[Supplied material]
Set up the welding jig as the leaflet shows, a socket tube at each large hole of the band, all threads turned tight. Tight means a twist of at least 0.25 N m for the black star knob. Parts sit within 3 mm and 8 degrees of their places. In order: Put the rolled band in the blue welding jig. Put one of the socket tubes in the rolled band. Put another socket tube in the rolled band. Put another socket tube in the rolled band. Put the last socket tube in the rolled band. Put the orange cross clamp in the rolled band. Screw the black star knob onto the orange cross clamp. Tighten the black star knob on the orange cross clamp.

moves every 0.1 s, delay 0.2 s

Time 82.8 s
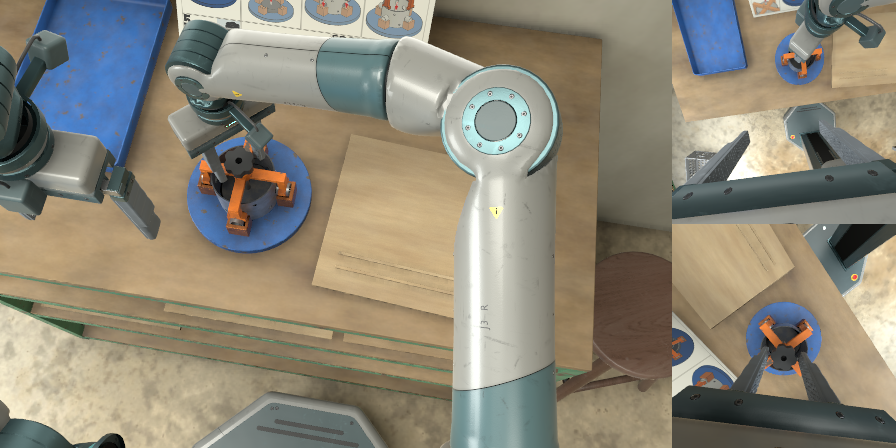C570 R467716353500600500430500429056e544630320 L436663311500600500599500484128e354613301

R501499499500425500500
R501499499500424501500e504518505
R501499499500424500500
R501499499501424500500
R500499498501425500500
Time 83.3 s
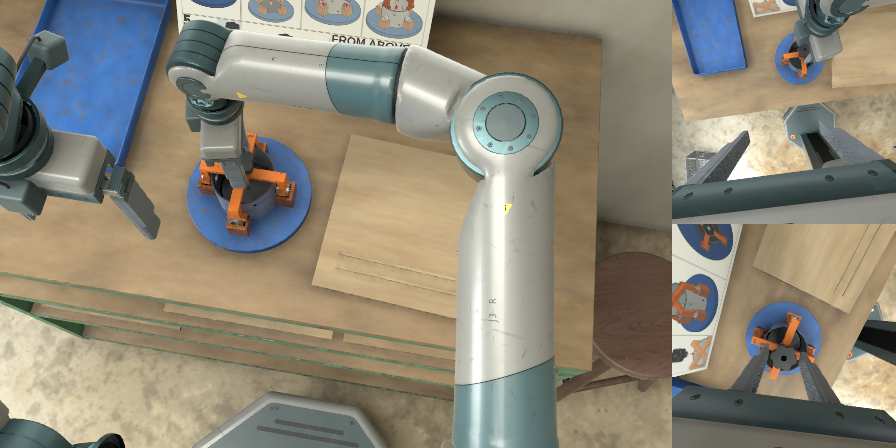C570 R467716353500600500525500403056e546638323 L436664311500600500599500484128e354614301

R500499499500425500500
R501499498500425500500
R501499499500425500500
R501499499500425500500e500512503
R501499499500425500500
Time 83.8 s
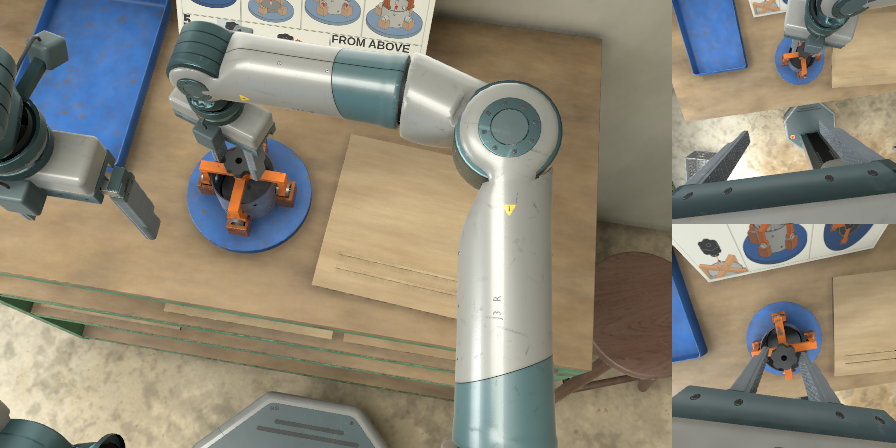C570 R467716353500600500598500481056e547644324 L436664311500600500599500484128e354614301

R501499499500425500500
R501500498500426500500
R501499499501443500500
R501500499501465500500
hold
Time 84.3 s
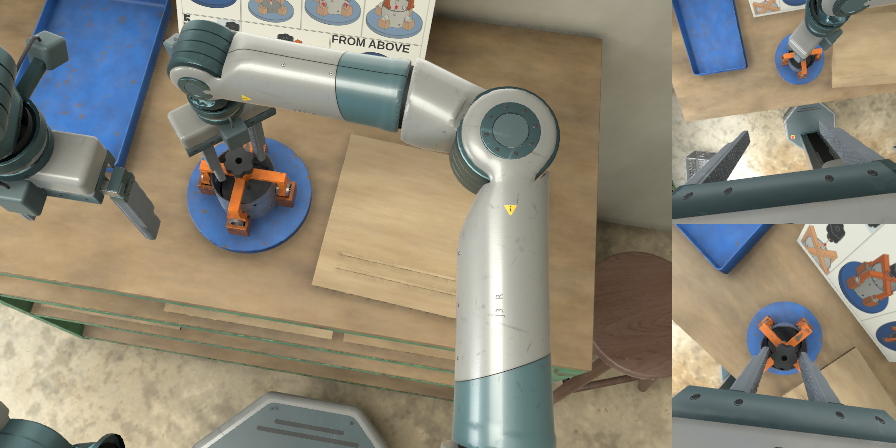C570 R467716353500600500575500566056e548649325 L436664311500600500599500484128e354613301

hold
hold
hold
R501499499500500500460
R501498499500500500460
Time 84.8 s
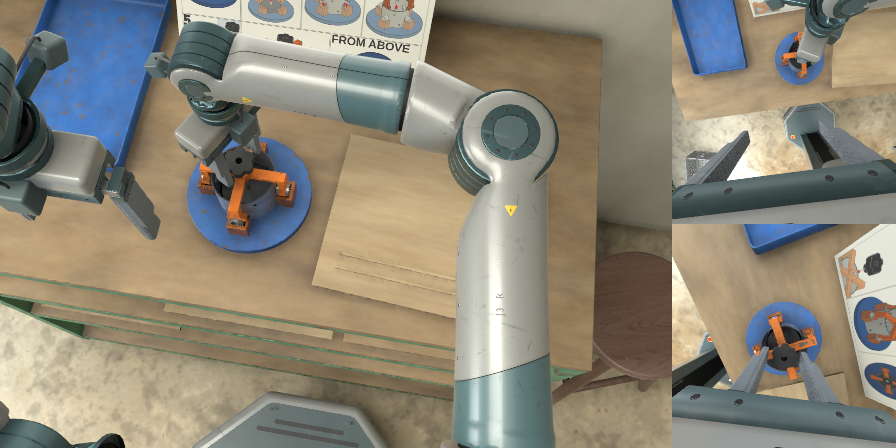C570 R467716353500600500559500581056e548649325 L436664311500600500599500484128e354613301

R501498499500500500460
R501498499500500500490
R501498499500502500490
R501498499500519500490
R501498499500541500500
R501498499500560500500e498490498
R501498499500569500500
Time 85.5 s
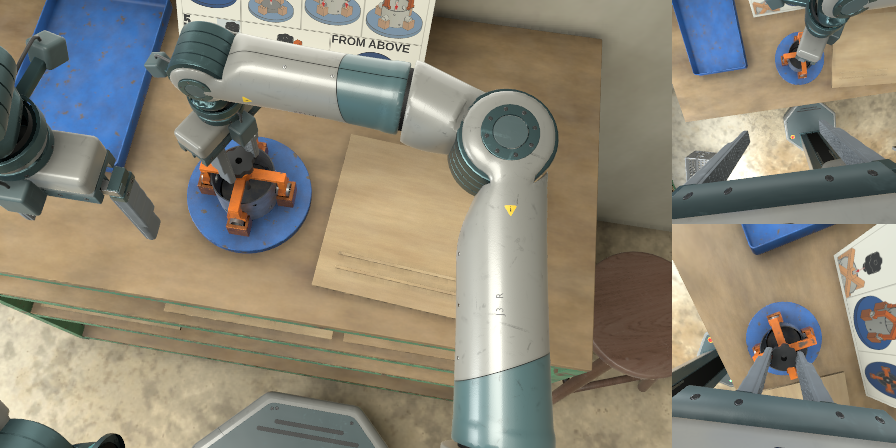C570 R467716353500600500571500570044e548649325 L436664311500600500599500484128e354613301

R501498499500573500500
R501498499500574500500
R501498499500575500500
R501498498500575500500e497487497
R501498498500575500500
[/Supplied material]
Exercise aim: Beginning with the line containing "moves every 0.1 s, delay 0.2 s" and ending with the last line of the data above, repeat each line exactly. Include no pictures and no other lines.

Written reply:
moves every 0.1 s, delay 0.2 s

Time 82.8 s
C570 R467716353500600500430500429056e544630320 L436663311500600500599500484128e354613301

R501499499500425500500
R501499499500424501500e504518505
R501499499500424500500
R501499499501424500500
R500499498501425500500
Time 83.3 s
C570 R467716353500600500525500403056e546638323 L436664311500600500599500484128e354614301

R500499499500425500500
R501499498500425500500
R501499499500425500500
R501499499500425500500e500512503
R501499499500425500500
Time 83.8 s
C570 R467716353500600500598500481056e547644324 L436664311500600500599500484128e354614301

R501499499500425500500
R501500498500426500500
R501499499501443500500
R501500499501465500500
hold
Time 84.3 s
C570 R467716353500600500575500566056e548649325 L436664311500600500599500484128e354613301

hold
hold
hold
R501499499500500500460
R501498499500500500460
Time 84.8 s
C570 R467716353500600500559500581056e548649325 L436664311500600500599500484128e354613301

R501498499500500500460
R501498499500500500490
R501498499500502500490
R501498499500519500490
R501498499500541500500
R501498499500560500500e498490498
R501498499500569500500
Time 85.5 s
C570 R467716353500600500571500570044e548649325 L436664311500600500599500484128e354613301

R501498499500573500500
R501498499500574500500
R501498499500575500500
R501498498500575500500e497487497
R501498498500575500500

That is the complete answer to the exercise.